Who I am.

I write about the landscape of grief, nature, and the wisdom of fools. The author of four books, my essays, poems, and reviews have been published in over 50 journals, including in the Huffington Post and Colorado Review. I’ve won the River Teeth Nonfiction Book Award, the Chautauqua and Literal Latte’s essay prizes, and my work has been nominated for four Pushcart Prizes and named a notable by Best American Essays. My account of hiking in Yosemite to deal with my wife’s death, Mountains of Light, was published by the University of Nebraska Press. http://www.markliebenow.com.

Wednesday, August 16, 2017

The Worst Grief

Sometimes when we’re feeling bitten hard by grief, or just snarky, we try to prove that we are hurting the most, and that our grief is the worst that anyone has ever experienced. In the entire world. Ever.

I’ve lost a wife in her 40s, three beloved pets (well, one not so beloved), both parents (one to dementia), all my grandparents, a pair of in-laws, a friend to AIDS, two to murder, several to cancer, one to suicide, and a number of young friends to car accidents.
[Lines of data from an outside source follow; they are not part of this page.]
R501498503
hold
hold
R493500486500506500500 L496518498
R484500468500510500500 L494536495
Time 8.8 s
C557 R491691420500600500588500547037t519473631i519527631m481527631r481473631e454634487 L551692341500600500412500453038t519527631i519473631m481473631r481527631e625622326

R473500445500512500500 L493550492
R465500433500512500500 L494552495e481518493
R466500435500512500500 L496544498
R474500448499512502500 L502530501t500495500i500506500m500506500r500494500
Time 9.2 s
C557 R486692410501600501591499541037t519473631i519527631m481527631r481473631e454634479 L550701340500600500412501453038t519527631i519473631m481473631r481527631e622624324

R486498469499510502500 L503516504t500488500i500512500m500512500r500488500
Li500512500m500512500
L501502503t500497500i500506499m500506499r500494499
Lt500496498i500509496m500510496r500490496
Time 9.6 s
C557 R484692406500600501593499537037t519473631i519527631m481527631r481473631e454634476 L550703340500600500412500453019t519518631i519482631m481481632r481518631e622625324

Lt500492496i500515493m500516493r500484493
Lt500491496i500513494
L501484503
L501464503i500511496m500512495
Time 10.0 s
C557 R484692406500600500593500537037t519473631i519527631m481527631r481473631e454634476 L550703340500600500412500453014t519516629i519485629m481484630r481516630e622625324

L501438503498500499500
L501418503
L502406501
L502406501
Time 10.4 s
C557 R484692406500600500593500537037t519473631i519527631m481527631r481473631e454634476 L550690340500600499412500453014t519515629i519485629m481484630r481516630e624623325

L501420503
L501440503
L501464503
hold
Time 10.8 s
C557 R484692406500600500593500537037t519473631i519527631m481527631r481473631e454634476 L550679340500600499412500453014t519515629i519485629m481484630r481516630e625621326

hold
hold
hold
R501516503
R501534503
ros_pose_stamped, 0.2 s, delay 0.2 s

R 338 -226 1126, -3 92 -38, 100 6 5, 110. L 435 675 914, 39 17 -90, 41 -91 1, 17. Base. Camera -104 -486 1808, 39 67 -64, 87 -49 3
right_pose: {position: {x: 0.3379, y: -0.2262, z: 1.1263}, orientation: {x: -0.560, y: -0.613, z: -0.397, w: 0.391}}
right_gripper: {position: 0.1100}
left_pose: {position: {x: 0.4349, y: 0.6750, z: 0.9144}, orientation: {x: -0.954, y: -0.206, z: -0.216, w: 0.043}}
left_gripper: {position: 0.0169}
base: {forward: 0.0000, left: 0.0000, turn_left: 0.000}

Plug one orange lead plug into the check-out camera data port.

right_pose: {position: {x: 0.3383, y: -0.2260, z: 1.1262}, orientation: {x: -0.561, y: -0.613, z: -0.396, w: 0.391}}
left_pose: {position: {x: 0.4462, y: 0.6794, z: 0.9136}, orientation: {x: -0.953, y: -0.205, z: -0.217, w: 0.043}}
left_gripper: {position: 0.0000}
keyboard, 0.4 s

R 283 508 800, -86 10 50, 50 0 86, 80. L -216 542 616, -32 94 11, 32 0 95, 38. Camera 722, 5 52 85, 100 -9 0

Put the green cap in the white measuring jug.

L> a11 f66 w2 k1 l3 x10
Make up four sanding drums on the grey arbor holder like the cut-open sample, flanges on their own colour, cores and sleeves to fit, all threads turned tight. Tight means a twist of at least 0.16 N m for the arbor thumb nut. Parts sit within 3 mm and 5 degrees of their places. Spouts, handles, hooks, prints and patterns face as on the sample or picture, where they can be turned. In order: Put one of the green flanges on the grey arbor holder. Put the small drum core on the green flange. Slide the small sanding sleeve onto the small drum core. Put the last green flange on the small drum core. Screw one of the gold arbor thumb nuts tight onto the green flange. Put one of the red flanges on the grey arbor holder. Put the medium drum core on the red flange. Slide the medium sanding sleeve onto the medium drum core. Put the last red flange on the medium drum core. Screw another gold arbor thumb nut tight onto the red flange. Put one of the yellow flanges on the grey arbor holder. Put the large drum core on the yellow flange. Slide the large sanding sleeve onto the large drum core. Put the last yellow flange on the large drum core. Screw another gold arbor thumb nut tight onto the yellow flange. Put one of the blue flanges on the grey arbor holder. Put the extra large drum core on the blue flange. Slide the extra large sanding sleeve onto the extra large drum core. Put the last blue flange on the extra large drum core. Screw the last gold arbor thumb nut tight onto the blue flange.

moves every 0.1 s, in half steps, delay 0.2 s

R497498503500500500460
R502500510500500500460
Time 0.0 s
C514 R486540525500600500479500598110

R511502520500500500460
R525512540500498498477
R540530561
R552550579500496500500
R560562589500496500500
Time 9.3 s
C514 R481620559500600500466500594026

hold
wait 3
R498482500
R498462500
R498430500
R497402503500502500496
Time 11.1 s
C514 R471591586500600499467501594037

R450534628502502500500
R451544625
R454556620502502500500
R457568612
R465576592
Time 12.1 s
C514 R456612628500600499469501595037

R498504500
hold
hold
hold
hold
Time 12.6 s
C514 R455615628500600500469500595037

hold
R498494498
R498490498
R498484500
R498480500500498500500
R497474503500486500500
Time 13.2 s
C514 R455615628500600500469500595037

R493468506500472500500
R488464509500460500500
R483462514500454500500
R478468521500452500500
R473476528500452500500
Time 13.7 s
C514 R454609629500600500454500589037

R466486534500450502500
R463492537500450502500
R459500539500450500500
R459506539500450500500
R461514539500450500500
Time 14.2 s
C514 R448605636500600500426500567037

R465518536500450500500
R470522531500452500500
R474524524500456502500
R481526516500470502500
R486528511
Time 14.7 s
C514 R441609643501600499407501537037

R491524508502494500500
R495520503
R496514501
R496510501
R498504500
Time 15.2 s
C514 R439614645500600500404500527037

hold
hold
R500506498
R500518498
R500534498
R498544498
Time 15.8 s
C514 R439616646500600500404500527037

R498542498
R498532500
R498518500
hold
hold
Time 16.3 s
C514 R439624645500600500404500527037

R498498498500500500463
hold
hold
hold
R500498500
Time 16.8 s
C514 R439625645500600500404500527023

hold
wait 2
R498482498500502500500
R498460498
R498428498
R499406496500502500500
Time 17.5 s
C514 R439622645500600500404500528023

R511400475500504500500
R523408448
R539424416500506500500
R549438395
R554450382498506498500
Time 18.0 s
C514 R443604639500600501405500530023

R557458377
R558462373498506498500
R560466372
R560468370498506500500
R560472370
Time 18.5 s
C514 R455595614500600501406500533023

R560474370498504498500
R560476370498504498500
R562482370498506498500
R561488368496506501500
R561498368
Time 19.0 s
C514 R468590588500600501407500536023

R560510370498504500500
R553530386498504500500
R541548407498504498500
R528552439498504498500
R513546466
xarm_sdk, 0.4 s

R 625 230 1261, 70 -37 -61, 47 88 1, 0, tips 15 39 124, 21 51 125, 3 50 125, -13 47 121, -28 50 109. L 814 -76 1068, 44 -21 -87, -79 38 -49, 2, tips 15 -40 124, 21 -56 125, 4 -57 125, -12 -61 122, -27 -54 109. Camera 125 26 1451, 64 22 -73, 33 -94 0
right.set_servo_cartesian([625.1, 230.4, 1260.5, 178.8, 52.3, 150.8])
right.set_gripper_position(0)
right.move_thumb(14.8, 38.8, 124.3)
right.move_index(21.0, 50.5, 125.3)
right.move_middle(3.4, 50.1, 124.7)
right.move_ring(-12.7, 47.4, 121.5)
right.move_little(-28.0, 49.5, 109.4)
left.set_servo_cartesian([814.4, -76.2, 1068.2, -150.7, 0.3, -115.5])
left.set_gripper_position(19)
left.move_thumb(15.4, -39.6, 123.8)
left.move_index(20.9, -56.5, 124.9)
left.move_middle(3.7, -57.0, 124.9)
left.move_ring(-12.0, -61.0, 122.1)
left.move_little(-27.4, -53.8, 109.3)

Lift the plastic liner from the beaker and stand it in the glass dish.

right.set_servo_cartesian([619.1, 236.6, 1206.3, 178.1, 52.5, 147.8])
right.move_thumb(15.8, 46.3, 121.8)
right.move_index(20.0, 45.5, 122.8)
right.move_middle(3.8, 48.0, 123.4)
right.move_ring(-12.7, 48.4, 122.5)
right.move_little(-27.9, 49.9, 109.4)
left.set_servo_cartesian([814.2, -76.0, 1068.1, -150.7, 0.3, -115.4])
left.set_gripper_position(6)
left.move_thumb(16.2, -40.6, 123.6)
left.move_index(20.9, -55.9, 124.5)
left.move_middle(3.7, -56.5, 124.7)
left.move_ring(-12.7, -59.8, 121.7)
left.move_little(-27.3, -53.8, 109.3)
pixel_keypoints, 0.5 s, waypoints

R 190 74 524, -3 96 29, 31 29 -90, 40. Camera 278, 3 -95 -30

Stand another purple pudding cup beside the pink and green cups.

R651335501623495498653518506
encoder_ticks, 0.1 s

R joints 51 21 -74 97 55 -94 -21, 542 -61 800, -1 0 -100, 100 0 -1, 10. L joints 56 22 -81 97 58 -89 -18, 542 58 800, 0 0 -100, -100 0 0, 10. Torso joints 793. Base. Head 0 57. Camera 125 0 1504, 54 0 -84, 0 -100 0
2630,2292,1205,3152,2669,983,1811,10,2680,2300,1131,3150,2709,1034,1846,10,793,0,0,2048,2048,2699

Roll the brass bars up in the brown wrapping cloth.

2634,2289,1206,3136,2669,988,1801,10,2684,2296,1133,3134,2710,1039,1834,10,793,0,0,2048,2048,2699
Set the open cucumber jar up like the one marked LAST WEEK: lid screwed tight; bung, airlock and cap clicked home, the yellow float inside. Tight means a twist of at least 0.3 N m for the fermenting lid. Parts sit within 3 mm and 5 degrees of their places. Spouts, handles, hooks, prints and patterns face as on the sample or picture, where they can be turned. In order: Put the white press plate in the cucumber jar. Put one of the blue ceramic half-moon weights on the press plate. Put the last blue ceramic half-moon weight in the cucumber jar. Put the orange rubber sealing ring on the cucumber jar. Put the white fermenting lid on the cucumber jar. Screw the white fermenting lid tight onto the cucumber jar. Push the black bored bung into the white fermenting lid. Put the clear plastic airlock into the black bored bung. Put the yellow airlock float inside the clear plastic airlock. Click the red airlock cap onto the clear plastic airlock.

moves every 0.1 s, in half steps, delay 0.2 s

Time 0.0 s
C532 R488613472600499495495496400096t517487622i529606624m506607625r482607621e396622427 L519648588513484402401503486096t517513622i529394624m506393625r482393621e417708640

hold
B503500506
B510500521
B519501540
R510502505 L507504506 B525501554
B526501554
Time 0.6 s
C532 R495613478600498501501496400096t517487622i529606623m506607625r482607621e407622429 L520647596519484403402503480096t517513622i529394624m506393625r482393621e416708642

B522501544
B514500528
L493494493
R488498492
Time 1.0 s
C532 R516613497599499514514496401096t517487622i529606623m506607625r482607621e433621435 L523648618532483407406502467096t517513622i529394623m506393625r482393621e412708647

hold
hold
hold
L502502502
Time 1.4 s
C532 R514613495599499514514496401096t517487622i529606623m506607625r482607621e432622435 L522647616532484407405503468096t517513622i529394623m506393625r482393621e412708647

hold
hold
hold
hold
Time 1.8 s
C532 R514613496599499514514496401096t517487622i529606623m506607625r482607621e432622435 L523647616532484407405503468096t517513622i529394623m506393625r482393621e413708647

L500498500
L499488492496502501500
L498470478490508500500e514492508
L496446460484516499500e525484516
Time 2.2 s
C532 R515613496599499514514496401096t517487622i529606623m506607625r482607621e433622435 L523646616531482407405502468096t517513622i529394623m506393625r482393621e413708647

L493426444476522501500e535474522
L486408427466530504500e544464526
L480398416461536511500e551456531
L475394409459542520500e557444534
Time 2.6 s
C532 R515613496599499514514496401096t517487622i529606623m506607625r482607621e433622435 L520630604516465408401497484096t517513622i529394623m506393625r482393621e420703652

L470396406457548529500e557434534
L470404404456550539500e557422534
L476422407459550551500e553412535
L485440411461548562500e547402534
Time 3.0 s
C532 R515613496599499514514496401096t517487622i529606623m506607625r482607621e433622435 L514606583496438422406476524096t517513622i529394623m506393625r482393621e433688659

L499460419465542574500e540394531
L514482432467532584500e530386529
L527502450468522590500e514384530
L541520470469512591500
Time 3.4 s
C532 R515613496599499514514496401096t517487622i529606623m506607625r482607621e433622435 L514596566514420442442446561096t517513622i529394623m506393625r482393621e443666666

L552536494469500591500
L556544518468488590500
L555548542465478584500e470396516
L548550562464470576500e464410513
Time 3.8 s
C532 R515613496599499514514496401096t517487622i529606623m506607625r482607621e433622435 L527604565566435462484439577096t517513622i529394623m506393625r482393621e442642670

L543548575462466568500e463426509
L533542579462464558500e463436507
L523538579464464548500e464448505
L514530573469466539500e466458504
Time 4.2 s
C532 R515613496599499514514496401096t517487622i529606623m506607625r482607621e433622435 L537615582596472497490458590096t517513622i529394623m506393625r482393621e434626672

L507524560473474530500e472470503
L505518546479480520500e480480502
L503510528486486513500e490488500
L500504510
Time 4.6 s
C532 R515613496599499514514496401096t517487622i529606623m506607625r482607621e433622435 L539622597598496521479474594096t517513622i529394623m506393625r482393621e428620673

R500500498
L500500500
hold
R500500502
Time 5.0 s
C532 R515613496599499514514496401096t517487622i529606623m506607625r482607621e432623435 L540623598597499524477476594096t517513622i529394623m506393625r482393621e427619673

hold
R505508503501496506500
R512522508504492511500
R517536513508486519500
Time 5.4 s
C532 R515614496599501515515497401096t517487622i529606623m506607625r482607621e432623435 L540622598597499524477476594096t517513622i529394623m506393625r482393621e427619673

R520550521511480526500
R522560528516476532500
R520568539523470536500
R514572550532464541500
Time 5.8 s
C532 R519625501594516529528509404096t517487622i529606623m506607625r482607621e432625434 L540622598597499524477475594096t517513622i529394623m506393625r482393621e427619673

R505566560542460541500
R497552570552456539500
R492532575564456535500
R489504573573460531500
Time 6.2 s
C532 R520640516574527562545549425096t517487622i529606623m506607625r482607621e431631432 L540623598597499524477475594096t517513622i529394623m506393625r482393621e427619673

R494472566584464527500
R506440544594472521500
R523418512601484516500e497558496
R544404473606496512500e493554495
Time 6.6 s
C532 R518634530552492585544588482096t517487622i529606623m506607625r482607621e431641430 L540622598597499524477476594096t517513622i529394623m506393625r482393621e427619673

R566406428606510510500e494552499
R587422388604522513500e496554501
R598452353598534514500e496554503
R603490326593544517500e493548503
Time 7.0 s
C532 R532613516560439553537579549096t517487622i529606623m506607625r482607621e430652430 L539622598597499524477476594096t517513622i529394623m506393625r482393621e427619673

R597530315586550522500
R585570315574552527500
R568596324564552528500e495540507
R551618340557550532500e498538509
As I walk among the tombstones in my personal cemetery, it would be hard to put them on a scale of the worst because they each hit me hard in different ways.


            The severity of grief depends upon who died, the status of our relationship with that person, the circumstances of death, the volume and frequency of death in our lives, and what else was going on at the time.

            No death is easy. Every death carves its own canyon of unimaginable sorrow.

            A wife who dies in her 40s seems more tragic than a wife who dies in her 80s. One death, after a long life of adventures, is expected, while with the other death, we also mourn all the years ahead that were lost.

            Many of us feel closer to one parent than another, so one parent’s death affects us more. Do we grieve that one more? But what if one parent was abusive to the other, or to us? Should we feel any grief for a parent who abandoned us when we were young? 

            Do we grieve close friends we have chosen more than some family relationships we were born into?

            I have not lost a child, but I imagine that this might be among the worst losses because we are supposed to protect them. If they died from something like cancer, then there are also our feelings of injustice for a child dying, anger at the cancer, and guilt for not having taken care of them, even if there was absolutely nothing more that we could have done.

            The Holmes and Rahe Stress Scale measures the impact of changes in our lives. On it, the death of a spouse is at the top with 100 points. Divorce is second at 73. The death of a close family member is 63, and I’m guessing that losing a child is included here, since I don’t see it listed separately. Losing a job has 47 points. 

            Even good changes are stressful, like getting married (50) or buying a house (31), because we have to make major adjustments in our life. If several changes happen at the same time, good and bad, the stress points add up. When our total is over 300, we are at a high risk of breaking down and becoming ill.

            Perhaps the first death of someone close is the worst, because not only has someone died, but our childhood belief in the innocence of life may also disappear. Dylan Thomas wrote about this. Maybe the third death in a month unravels us more because it tips our fragile balance over to the dark side, and it seems that everyone we love is either dying or dead. If we’re retired, with our spouse gone, the death of our best friend or pet might be what causes our Tower of Resolve to fall.

            Besides who died, and our relationship with them, there is the how.

            Was the death from a slow and painful illness? Was it sudden or peaceful? Did they die saving someone else? Was the death a suicide or deliberately caused by someone else? These things can make us question whether goodness exists in the core of every person, and is the foundation of life.

            I even find myself mourning the death of good people I don’t know because the world doesn’t have enough compassionate people, just a lot of the angry, too-busy, and self-absorbed. Do we ever get used to people dying and taking parts of us away? Is there a limit to our endurance?

            Perhaps the worst grief is the one where we are never able to forgive ourselves for something we think we could have done, and now can’t do.